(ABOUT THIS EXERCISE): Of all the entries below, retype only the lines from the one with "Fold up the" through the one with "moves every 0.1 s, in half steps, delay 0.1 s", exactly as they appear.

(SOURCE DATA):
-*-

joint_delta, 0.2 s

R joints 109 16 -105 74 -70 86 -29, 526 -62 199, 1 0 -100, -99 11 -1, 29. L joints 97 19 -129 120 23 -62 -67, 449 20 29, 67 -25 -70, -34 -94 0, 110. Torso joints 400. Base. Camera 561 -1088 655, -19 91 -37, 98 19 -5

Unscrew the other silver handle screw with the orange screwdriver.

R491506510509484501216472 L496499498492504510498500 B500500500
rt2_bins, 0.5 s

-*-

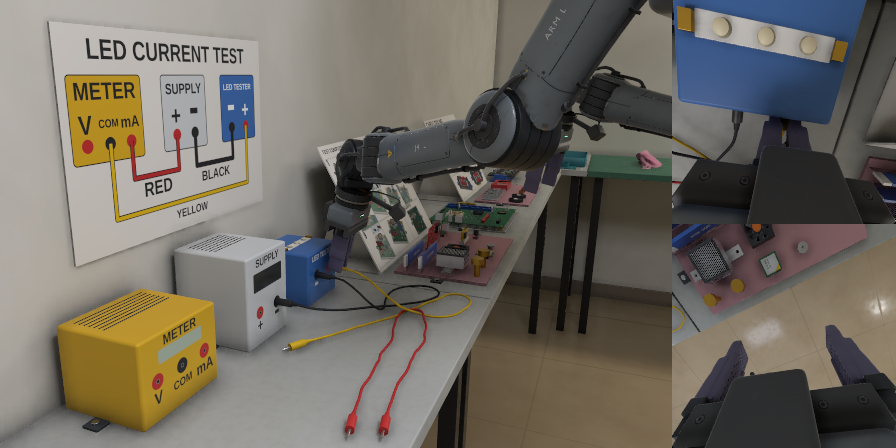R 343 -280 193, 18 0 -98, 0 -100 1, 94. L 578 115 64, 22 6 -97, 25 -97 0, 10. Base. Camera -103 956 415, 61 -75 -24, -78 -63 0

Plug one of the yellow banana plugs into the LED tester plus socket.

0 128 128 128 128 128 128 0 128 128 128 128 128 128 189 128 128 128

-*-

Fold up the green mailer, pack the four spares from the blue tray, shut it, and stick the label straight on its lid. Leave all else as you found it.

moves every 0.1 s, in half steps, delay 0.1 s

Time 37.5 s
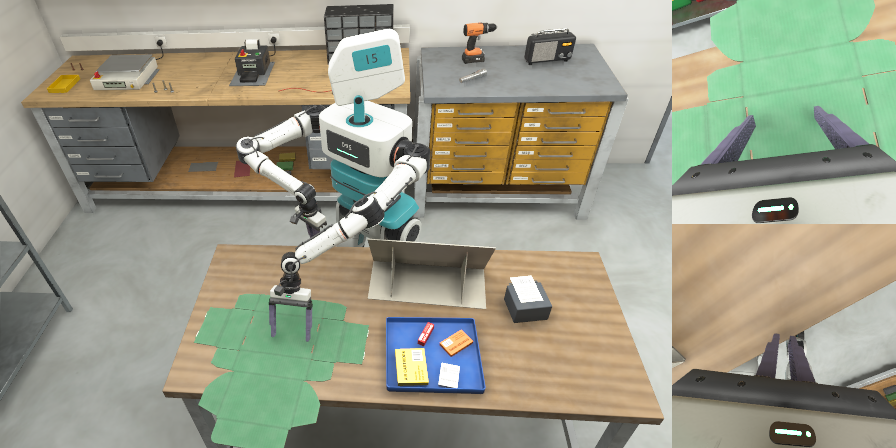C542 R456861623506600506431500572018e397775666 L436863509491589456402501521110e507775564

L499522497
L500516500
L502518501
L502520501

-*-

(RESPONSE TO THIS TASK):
Fold up the green mailer, pack the four spares from the blue tray, shut it, and stick the label straight on its lid. Leave all else as you found it.

moves every 0.1 s, in half steps, delay 0.1 s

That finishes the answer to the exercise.